Each of the five metrics is assigned a score from 0 to 5 based on how deeply AI was used in that area. The number from each metric is multiplied by 4 to give a final score for that metric that ranges from 0 to 20. The sum of those numbers is the SheerScore.

For example, suppose a piece of work received the following scores across the five areas:

  • Source: 3
  • History: 4
  • Execution: 2
  • Evaluation: 5
  • Refinement: 1

The SheerScore would be calculated as follows:

  • Source: 3 x 4 = 12
  • History: 4 x 4 = 16
  • Execution: 2 x 4 = 8
  • Evaluation: 5 x 4 = 20
  • Refinement: 1 x 4 = 4

The total SheerScore would be: 12 + 16 + 8 + 20 + 4 = 60

The higher the SheerScore, the more deeply AI was used in creating the work. This simple number is designed to provide transparency about the role of AI in the creative process. Our long term plan is to provide users the ability to see the details behind each metric score so they can understand how the final SheerScore was derived.

See the SHEER Metrics page for more details on how to assess each of the five metrics.

How are SheerScores Assessed?

We designed the SheerScore to be simple and easy to understand. Here is some of our thinking behind the assessment process:

  1. The 0-5 scale for each metric is meant to be simple and while providing makers with a lightweight scale to evaluate their use of AI. A broader scale (say 0-10) would provide more granularity but would also make the assessment process more cognitively difficult to assess. We believe a 0-5 scale strikes the right balance between simplicity and granularity.
  2. The multiplication by 4 is simply a way to convert the 0-5 scale into a 0-20 scale for each metric. This allows the final SheerScore to range from 0 to 100, which is a familiar scale for many people (similar to a percentage score).
  3. The 100-point scale can imply value but it also can be used to simply communicate depth or intensity and that's the motivation behind this scale for the SheerScore. A higher SheerScore indicates a deeper use of AI in the creative process, but it does not imply that higher is better or worse. The value judgement is left to the user.

What about weighting the metrics differently?

We considered weighting the five metrics differently based on their perceived importance in the creative process. However, we ultimately decided against this approach for several reasons:

  • Simplicity: A simple additive model is easier to understand and communicate. Weighting would add complexity to the calculation and make it harder for users to grasp how the final score is derived.
  • Subjectivity: MakersAny individual human or team of humans involved in creating a body of work may disagree about the importance of one metric over another depending on the context and the type of work being created. If we decided the weighting, this could lead to unhelpful subjective decisions about each metric's relative importance, which could lead to disagreements and confusion.
  • Implied value: Weighting the metrics could imply that some aspects of AI use are more valuable or important than others. We wanted to avoid making value judgements about the role of AI in the creative process and instead focus on providing transparency.

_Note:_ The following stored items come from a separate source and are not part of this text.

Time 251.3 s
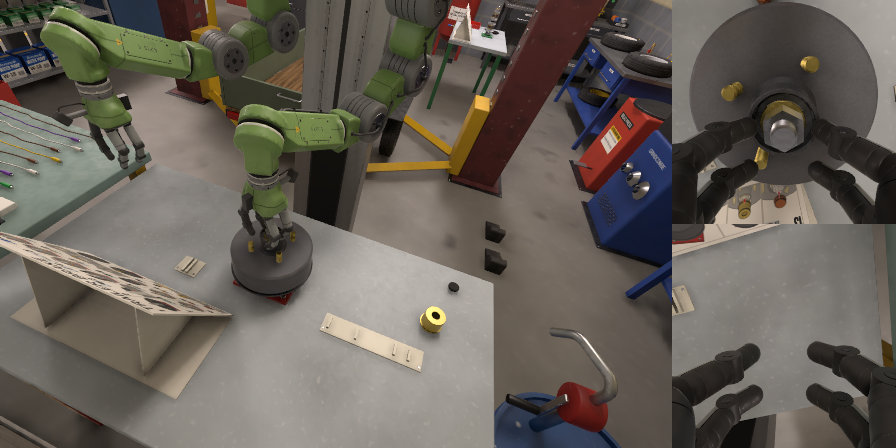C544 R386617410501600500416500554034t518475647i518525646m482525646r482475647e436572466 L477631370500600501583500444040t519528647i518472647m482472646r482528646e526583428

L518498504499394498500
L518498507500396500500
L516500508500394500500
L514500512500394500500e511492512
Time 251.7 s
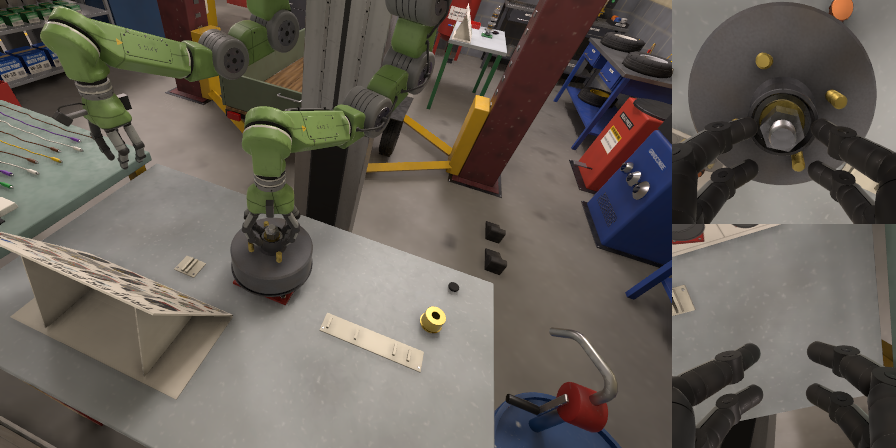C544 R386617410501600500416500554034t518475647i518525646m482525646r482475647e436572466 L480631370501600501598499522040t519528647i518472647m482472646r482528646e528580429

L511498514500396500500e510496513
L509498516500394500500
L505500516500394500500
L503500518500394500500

Who or What Assesses the SheerScore?

We're still in the process of designing a framework and approach for assessing SheerScores as objectively as possible and in a way that consumers can validate the accuracy of the score. Here's our current thinking.

Phase 1: Self-Evaluation

In the initial phase, we envision that makers will self-assess their work using the SheerScore framework. We will provide clear guidelines and examples to help makers evaluate their use of AI across the five metrics. This self-assessment approach allows for quick adoption and encourages makers to reflect on their use of AI in the creative process.

Phase 2: A SHEER Registry

As the SheerScore gains traction, we plan to establish a SHEER Registry where makers can submit their SheerScores (or have them automatically generated). This registry will serve as a centralized database of SheerScores and provide insights, reports, and a deeper dive into how and why the SheerScores were assigned. The registry could also facilitate peer reviews and community validation of SheerScores to enhance credibility.

At the beginning, the registry would primarily rely on self-assessments, but over time we envision incorporating third-party assessments and audits to ensure the integrity of the scores in the registry.

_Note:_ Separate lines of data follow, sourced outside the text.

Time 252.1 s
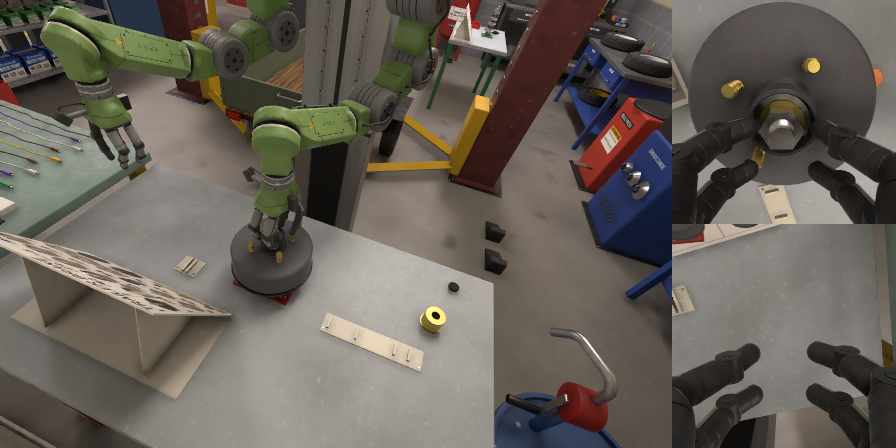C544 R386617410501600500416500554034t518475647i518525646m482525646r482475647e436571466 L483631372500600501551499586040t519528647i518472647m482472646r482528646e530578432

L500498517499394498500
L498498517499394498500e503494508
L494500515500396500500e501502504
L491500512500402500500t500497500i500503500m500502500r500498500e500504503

Phase 3: Lightweight Tooling

In order to provide some objectivity into the development of the SheerScore, we would like to offer tools that help makers assess the use of AI in their work. For example, we envision a background agent that works with current AI tooling to track and log the use of AI throughout the creative process. This agent could provide a report that makers can use to inform their self-assessment of the SheerScore.

Phase 4: Third-Party Evaluation

In the long term, we envision a system where independent third-party assessors can evaluate and validate SheerScores. These assessors would follow standardized guidelines and methodologies to ensure consistency and objectivity in the assessment process. This phase would add an additional layer of credibility to the SheerScore and help build trust among consumers.

We also envision large AI companies participating in the assessment process by providing transparency reports or logs that detail how their AI systems were used in the creative process. This transparency would help validate the SheerScores assigned to works created using their AI technologies.

In this phase, the SheerScore would function like a credit score or a certification like those used in the food industry (e.g., USDA Organic, Fair Trade). Independent assessors would evaluate the use of AI in the creative process and assign a SheerScore based on standardized criteria. This approach would provide consumers with confidence in the accuracy and reliability of the SheerScore.

Next Steps

We're excited about the potential of the SheerScore to provide transparency about the role of AI in the creative process. As we continue to develop and refine the SheerScore framework, we welcome feedback and collaboration from makers, consumers, and other stakeholders.

See our FAQ page for answers to common questions about the SheerScore. If you want to get involved or have feedback, please let us know of your interest and let use keep you informed as we develop the SheerScore further.

SheerScore for SheerScore

You might be curious how much AI was involved in creating the SHEER framework and the SheerScore. We intentionally did not use AI heavily to develop the framework or the scoring system. We did this not because we're not firm believers in the value of AI but because we wanted this framework to be developed based on our experience and existing academic research that we read, discussed, and synthesized.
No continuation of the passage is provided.